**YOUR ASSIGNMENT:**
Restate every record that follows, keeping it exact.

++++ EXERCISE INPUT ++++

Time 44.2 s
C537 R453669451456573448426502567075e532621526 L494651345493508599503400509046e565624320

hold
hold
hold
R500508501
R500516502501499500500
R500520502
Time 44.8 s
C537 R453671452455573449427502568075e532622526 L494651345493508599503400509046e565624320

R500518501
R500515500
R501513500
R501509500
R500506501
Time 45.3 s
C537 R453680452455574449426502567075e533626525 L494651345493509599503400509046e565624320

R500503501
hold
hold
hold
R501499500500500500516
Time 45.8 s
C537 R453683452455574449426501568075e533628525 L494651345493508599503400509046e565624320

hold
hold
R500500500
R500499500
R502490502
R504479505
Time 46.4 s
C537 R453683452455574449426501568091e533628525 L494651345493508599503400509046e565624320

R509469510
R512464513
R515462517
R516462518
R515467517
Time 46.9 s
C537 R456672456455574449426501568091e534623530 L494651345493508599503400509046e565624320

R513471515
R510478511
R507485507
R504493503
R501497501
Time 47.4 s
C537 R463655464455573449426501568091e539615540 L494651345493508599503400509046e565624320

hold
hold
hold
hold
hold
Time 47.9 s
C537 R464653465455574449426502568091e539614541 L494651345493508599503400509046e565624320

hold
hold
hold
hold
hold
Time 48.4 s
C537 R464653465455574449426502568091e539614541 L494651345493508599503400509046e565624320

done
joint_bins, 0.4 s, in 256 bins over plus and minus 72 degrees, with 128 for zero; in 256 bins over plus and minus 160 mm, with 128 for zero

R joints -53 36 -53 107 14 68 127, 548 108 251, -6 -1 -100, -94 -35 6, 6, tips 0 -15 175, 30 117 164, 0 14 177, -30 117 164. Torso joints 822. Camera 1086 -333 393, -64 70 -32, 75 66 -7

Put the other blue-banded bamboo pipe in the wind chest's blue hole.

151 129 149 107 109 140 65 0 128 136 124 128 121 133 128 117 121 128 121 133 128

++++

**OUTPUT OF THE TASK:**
Time 44.2 s
C537 R453669451456573448426502567075e532621526 L494651345493508599503400509046e565624320

hold
hold
hold
R500508501
R500516502501499500500
R500520502
Time 44.8 s
C537 R453671452455573449427502568075e532622526 L494651345493508599503400509046e565624320

R500518501
R500515500
R501513500
R501509500
R500506501
Time 45.3 s
C537 R453680452455574449426502567075e533626525 L494651345493509599503400509046e565624320

R500503501
hold
hold
hold
R501499500500500500516
Time 45.8 s
C537 R453683452455574449426501568075e533628525 L494651345493508599503400509046e565624320

hold
hold
R500500500
R500499500
R502490502
R504479505
Time 46.4 s
C537 R453683452455574449426501568091e533628525 L494651345493508599503400509046e565624320

R509469510
R512464513
R515462517
R516462518
R515467517
Time 46.9 s
C537 R456672456455574449426501568091e534623530 L494651345493508599503400509046e565624320

R513471515
R510478511
R507485507
R504493503
R501497501
Time 47.4 s
C537 R463655464455573449426501568091e539615540 L494651345493508599503400509046e565624320

hold
hold
hold
hold
hold
Time 47.9 s
C537 R464653465455574449426502568091e539614541 L494651345493508599503400509046e565624320

hold
hold
hold
hold
hold
Time 48.4 s
C537 R464653465455574449426502568091e539614541 L494651345493508599503400509046e565624320

done
joint_bins, 0.4 s, in 256 bins over plus and minus 72 degrees, with 128 for zero; in 256 bins over plus and minus 160 mm, with 128 for zero

R joints -53 36 -53 107 14 68 127, 548 108 251, -6 -1 -100, -94 -35 6, 6, tips 0 -15 175, 30 117 164, 0 14 177, -30 117 164. Torso joints 822. Camera 1086 -333 393, -64 70 -32, 75 66 -7

Put the other blue-banded bamboo pipe in the wind chest's blue hole.

151 129 149 107 109 140 65 0 128 136 124 128 121 133 128 117 121 128 121 133 128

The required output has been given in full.